Дальше: Проветрить старушку

Нас там знают в лицо

Смерть вообще не физическое явление. Наоборот – это конец всякому физическому явлению, начало всему остальному. Чехов писал – откуда мы знаем, что у человека только пять чувств? А вдруг со смертью уходят эти пять, а остаются остальные девяносто пять?

 

Первое, что выдают солдату израильской армии после призыва, – личный номер, который носят в капсуле на груди (для опознания тела) и который вделан в подошвы ботинок (на случай, если оторвёт ногу).

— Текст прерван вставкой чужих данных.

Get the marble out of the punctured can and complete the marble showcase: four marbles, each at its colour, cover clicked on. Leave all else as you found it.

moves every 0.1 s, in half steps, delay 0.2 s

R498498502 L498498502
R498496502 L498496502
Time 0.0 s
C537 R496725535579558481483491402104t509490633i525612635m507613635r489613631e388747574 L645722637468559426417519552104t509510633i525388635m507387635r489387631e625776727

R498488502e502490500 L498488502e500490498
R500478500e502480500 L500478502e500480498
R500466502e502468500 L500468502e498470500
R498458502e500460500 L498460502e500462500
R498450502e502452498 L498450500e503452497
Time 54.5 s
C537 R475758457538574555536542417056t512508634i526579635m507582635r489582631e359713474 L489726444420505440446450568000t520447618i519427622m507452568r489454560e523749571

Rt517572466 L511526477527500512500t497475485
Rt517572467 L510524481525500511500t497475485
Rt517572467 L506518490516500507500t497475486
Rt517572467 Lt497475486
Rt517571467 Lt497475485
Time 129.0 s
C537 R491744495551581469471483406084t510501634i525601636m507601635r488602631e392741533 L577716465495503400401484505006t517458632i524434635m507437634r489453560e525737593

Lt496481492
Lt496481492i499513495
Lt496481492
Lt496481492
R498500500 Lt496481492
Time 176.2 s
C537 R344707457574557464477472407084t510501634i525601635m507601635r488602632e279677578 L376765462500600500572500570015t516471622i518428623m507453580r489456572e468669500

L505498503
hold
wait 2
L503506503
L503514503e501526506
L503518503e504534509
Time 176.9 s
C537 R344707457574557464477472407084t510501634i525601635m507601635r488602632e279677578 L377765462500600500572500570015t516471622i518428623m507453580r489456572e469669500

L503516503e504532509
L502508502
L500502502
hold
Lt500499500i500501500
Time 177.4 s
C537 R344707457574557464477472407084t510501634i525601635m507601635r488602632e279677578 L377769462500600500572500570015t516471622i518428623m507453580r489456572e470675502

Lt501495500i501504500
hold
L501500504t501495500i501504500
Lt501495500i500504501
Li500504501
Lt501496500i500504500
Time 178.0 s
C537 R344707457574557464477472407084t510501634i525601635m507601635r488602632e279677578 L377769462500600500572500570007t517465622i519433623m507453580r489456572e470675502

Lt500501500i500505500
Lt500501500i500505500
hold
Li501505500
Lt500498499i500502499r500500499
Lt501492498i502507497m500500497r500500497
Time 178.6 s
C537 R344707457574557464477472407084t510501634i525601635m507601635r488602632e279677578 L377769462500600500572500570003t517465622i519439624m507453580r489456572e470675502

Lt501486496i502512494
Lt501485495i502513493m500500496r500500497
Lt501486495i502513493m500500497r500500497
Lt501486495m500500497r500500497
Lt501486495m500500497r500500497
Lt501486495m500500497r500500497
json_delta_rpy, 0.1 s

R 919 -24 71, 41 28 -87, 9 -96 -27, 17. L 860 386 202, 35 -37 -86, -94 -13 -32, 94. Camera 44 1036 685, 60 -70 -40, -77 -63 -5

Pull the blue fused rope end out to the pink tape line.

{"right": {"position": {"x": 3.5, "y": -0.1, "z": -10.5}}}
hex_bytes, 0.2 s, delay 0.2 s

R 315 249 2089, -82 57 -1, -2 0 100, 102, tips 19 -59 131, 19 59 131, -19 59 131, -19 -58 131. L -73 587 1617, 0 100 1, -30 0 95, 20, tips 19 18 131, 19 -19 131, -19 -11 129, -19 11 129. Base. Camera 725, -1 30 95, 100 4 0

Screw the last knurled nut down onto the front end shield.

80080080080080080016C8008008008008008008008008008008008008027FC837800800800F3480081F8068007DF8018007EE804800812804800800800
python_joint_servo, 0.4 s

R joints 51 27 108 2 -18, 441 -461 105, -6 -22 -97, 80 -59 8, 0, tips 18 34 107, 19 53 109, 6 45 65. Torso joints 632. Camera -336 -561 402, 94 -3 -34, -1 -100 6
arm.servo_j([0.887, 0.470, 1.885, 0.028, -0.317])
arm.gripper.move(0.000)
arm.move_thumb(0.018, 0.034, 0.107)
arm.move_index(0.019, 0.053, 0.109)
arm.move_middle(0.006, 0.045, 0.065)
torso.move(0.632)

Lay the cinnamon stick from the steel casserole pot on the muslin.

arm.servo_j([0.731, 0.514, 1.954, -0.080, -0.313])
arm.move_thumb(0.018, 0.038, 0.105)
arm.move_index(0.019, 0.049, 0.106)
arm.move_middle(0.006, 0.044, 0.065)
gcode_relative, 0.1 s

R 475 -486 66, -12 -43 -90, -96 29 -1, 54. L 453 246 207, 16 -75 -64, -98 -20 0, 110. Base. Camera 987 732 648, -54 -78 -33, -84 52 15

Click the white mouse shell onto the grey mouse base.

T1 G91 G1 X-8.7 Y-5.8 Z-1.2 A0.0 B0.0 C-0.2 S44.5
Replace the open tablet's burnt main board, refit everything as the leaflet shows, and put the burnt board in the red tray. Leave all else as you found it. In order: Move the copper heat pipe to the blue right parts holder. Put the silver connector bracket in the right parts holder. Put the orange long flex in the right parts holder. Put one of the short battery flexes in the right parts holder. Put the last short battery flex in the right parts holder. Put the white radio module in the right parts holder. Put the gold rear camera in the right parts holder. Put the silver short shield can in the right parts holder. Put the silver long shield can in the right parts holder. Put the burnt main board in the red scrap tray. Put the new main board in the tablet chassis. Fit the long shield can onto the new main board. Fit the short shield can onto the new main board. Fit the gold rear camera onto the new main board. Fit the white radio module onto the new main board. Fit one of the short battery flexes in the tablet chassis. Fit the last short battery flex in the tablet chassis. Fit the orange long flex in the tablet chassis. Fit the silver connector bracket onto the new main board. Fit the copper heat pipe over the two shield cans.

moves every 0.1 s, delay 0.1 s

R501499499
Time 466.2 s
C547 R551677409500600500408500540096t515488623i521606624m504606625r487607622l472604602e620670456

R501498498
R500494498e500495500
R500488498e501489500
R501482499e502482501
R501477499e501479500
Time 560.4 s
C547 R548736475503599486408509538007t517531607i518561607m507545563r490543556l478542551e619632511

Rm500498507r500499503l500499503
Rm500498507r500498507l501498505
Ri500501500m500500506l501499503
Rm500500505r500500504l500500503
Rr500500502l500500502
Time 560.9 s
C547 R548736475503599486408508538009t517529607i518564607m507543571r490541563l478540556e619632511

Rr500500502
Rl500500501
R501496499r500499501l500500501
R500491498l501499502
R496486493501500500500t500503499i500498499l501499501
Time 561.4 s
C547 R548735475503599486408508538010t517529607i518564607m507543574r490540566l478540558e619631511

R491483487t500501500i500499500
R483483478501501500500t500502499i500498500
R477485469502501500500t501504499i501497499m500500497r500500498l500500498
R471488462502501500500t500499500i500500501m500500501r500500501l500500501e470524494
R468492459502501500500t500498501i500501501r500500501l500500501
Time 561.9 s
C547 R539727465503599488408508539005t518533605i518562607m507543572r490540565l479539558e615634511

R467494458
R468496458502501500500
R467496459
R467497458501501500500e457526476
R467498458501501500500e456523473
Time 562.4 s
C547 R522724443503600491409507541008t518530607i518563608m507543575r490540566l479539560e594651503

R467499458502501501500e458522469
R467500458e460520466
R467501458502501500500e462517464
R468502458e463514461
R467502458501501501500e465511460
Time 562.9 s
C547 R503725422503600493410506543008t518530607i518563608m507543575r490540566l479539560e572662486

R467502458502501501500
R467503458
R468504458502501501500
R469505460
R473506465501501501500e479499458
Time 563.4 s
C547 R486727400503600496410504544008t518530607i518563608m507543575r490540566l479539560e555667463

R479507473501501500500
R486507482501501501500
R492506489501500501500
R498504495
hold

Я не к тому, что смерть в Израиле привычней и обыденней, чем в России, хотя, ввиду некоторых политических моментов, она ходит на более коротком поводке…
Просто я пытаюсь представить, как там выстраивают очередь на высокую аудиенцию согласно личным номерам: «Кто следующий?» – «Я!» – «Номер?» – «800745».
Ну нет уж… Я уверена, что там всех нас знают в лицо, а не по номерам…

 

С годами я поверила, что в конце концов, видимо, умереть придётся.
С мыслью о неизбежности смерти в жизни человека происходят кое-какие изменения. Смерть уменьшается, съёживается, теряет зловещее оперение и становится неким обстоятельством времени и места, неким допущением. Не то что над плечом маячит, но присутствует на задворках сознания на всякий случай – так, выходя из дому, прихватываешь с собой какие-то вещи – вдруг пригодятся…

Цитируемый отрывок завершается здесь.